When we start modeling using the Data Vault methodology, the first and main component of the model is Hubs. The hub is the heart of our model because it represents the key business entities that we want to capture in the data warehouse.
Hub is a table that is responsible for the unique identification of business entities in the data warehouse. Each record in the hub represents a unique business key received from one or more sources.
Key principles of working with hubs:
-
Data minimalism:
The hub contains only:- A unique business key (or surrogate key).
- Metadata about the data load date (Load Date).
- Data source (Source System), if required.
All other data (e.g., entity attributes or relationships between entities) are stored in satellites and links.
-
Flexibility and scalability:
Hubs remain unchanged even if new sources are added or business rules change. -
Focus on uniqueness:
One business key always corresponds to one record in the hub, regardless of which source the data came from.
Example: Hub "Passengers"
Imagine we are creating a data warehouse for an airline. We need to consider passenger data from various systems:
- Booking system (BookingSystem).
- CRM system (CRMSystem).
- Flight management system (FlightSystem).

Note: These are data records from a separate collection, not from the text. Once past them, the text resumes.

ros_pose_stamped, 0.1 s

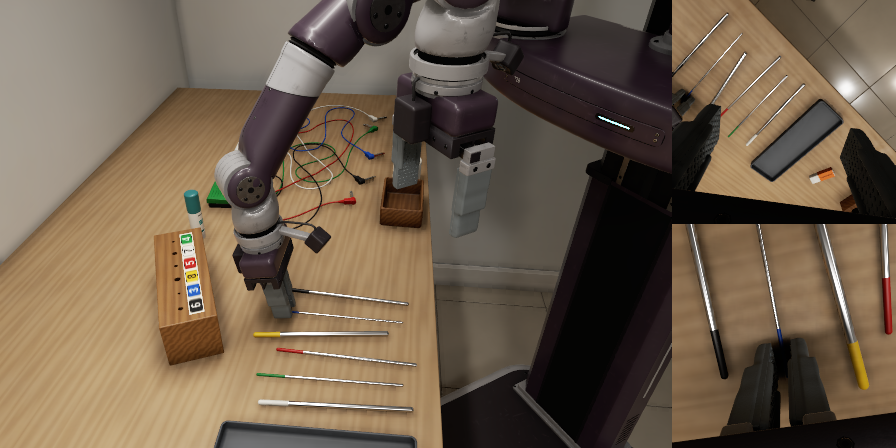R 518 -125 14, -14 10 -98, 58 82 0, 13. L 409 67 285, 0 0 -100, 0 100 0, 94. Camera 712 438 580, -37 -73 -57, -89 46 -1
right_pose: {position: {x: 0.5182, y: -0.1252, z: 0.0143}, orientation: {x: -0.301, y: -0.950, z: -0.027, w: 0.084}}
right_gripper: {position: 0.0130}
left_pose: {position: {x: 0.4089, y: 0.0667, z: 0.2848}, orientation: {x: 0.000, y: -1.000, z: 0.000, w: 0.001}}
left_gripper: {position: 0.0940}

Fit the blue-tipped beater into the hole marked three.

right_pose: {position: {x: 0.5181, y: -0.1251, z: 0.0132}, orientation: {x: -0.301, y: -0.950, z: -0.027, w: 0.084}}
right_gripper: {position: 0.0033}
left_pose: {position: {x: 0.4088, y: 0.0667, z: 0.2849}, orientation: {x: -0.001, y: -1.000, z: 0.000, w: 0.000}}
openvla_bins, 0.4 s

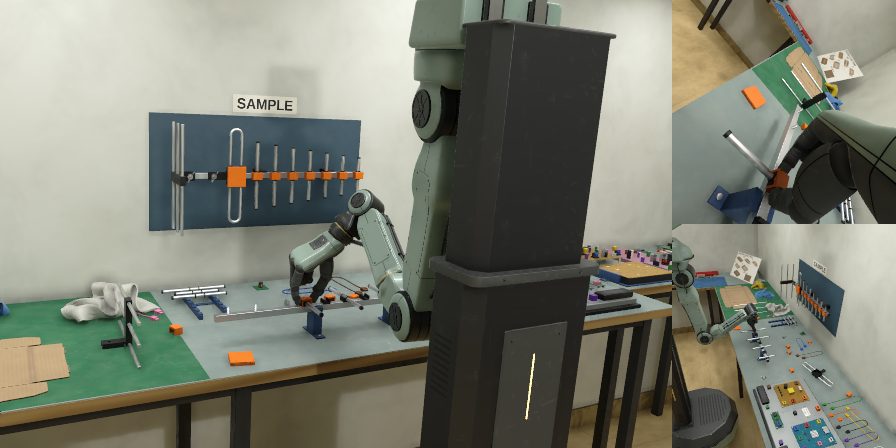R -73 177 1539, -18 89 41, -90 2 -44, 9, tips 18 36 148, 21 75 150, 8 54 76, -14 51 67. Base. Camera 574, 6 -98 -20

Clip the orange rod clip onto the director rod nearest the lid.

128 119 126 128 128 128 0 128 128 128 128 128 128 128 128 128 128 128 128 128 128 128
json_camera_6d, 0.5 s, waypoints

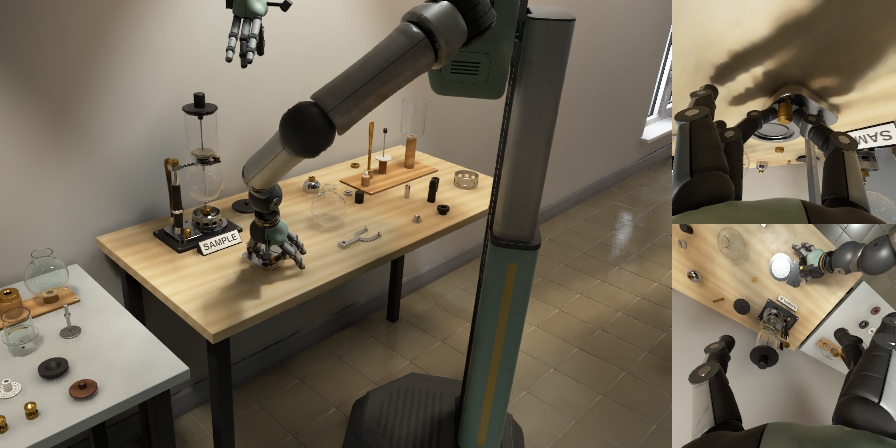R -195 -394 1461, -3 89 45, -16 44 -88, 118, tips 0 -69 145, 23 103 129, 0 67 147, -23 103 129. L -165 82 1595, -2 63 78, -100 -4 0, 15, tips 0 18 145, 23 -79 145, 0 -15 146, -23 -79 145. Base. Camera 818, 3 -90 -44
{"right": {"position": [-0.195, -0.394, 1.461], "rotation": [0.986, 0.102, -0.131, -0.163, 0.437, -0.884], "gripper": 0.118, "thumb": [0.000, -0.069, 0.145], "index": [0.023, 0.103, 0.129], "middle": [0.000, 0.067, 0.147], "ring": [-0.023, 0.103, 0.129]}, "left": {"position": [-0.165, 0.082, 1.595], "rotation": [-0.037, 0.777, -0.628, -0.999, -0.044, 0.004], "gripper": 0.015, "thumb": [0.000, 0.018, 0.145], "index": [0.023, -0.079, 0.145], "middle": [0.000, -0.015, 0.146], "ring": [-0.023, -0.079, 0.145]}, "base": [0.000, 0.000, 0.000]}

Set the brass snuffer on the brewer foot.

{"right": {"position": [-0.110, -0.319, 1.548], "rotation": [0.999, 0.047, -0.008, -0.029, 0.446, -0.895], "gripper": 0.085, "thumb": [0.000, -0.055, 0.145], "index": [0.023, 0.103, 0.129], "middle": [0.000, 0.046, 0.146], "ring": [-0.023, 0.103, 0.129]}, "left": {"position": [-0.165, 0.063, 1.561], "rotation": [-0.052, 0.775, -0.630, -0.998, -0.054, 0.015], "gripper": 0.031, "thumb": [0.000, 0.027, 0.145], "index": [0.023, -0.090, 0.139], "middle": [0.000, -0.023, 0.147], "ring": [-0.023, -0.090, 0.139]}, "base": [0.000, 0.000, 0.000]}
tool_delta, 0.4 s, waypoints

Each of these systems contains unique business keys for the same passenger:
- Passport number from BookingSystem.
- Unique customer ID from CRMSystem.
- Reservation number (PNR) from FlightSystem.
Hub_Passengers structure
The "Passengers" hub stores only unique business keys and metadata:
Surrogate Key | Business Key | Load Date | Source System |
---|---|---|---|
1 | 1234567890 | 2025-01-03 | BookingSystem |
1 | CUST001 | 2025-01-03 | CRMSystem |
1 | PNR12345 | 2025-01-03 | FlightSystem |
- Surrogate Key: A unique key that links different business keys to a single passenger.

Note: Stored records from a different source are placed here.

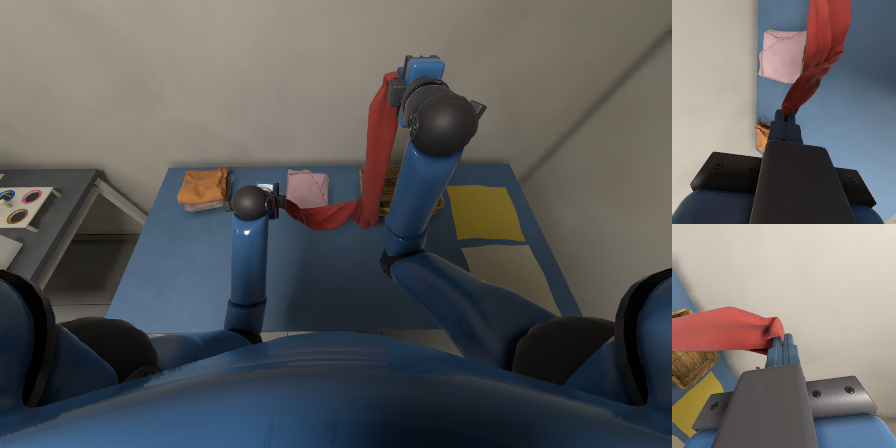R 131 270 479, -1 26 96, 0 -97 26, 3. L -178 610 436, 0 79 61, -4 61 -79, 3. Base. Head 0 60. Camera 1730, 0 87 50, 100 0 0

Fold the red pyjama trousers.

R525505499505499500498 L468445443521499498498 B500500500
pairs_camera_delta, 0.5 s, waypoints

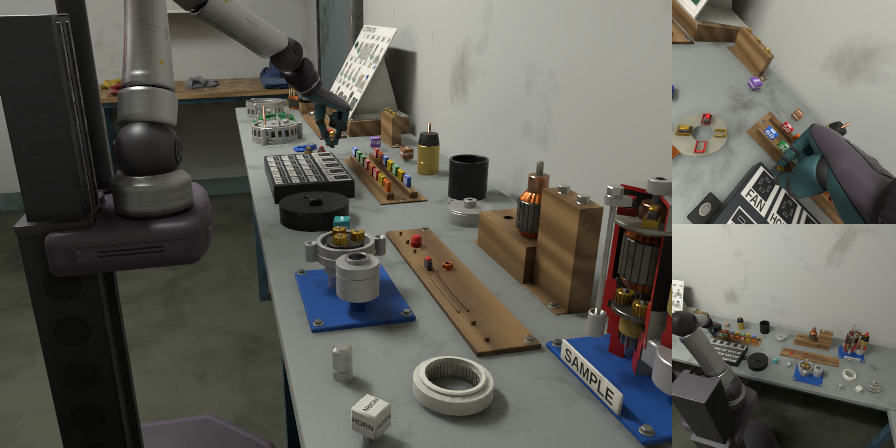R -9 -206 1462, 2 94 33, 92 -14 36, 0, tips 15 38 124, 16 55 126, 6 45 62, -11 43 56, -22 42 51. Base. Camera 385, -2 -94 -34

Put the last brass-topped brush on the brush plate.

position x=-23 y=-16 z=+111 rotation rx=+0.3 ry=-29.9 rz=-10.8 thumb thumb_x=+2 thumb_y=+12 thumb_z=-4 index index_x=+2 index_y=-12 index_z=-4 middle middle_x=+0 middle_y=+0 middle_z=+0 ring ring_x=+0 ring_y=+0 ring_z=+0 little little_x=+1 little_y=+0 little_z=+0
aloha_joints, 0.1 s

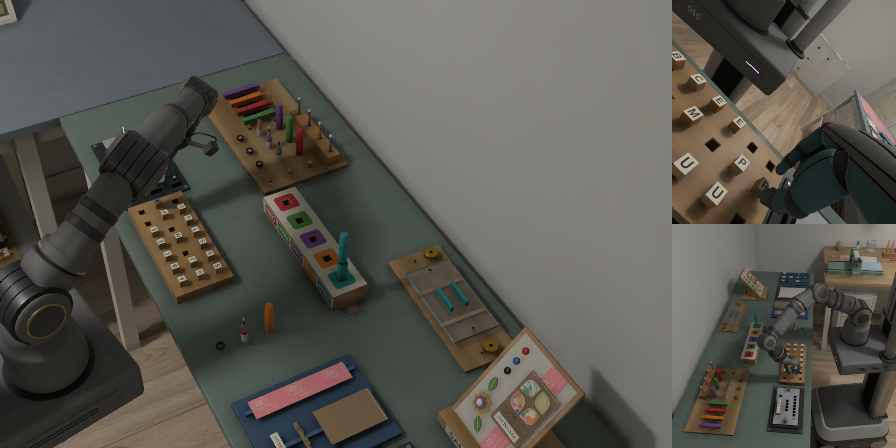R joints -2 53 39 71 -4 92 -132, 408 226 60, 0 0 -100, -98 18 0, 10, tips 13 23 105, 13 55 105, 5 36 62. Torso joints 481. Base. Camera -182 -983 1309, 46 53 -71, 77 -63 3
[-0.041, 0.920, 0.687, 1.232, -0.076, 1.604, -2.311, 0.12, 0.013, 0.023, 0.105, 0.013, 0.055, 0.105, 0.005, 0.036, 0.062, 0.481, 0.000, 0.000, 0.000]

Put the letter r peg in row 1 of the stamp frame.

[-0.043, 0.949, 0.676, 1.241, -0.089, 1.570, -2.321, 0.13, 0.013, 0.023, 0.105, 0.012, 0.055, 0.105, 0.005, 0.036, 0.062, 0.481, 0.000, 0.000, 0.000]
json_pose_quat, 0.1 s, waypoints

- Business Key: Unique identifiers of a passenger in different systems.
- Load Date: The date when information was loaded into the hub.
- Source System: The source of the data.
Attributes and Relationships:
Let's jump ahead a little...
All additional information (such as surname, date of birth, contacts) about the passenger is stored in satellites, while relationships between passengers and their business keys are stored in links.

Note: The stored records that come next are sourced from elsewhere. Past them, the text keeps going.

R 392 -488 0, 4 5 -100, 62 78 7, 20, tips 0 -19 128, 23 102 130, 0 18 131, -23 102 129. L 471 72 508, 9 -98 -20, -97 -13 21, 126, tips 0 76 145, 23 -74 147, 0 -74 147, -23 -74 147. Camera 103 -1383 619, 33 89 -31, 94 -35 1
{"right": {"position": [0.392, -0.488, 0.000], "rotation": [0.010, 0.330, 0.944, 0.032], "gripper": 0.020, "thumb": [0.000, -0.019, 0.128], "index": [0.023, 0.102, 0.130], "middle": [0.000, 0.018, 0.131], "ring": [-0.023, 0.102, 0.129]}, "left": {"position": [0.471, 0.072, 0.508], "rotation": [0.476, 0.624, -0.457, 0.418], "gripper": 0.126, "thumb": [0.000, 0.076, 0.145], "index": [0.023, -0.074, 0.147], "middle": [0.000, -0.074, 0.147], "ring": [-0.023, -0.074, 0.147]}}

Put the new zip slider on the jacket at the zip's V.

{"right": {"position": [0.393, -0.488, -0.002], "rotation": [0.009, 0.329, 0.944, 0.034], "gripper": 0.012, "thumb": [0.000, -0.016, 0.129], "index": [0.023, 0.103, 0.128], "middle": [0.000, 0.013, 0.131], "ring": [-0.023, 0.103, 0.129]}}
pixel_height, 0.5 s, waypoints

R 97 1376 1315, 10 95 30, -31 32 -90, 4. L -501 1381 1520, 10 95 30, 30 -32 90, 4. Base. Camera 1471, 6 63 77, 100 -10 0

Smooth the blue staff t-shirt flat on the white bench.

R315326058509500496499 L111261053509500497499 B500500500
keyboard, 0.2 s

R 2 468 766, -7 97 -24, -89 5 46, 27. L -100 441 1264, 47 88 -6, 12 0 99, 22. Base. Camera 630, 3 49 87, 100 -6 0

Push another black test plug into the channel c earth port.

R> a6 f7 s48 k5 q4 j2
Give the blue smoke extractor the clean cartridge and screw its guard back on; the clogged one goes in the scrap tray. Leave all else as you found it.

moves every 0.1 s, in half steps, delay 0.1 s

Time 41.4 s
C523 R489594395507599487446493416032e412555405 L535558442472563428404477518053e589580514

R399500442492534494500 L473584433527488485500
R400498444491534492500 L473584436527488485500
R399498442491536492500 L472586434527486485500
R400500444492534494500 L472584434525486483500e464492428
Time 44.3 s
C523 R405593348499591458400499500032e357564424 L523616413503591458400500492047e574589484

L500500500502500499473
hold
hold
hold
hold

Example of a Satellite Table:
Hub Key | Surname | Date of Birth | Source System | Load Date | End Date |
---|---|---|---|---|---|
1 | Smith | 1990-05-10 | CRMSystem | 2025-01-03 | NULL |
- All entity attributes are stored in the satellite.
- Data historization is supported (through Load Date and End Date).
A question may arise: "Why did you put Date of Birth in the satellite? This parameter cannot change for a client."
You are absolutely right — Date of Birth is an immutable attribute of the client. At first glance, it could indeed be placed in the hub because it has a static nature. However, in the Data Vault methodology, there are specific rules explaining why such attributes are better placed in satellites:
1. Centralization of Business Keys in the Hub
The hub should contain only:
- A unique business key.
- A system surrogate key (if used).
- Metadata for loading (Load Date and Source System, if necessary).
All other attributes, even immutable ones, relate to business data rather than entity identification. According to Data Vault rules, all business data (even immutable ones) should be placed in satellites.
2. Flexibility and Scalability
Storing immutable attributes in a satellite allows:
- Adding or modifying the data structure without changing the hub.
- Preserving the original information, even if it was incorrect during the initial load (e.g., the date of birth could have been entered incorrectly).
Conclusion:
Hubs are the foundation of Data Vault. They are minimalist, scalable, and focused on the unique identification of entities. All business logic, attributes, and relationships are moved to satellites and links, allowing for the creation of flexible, long-lasting data warehouses.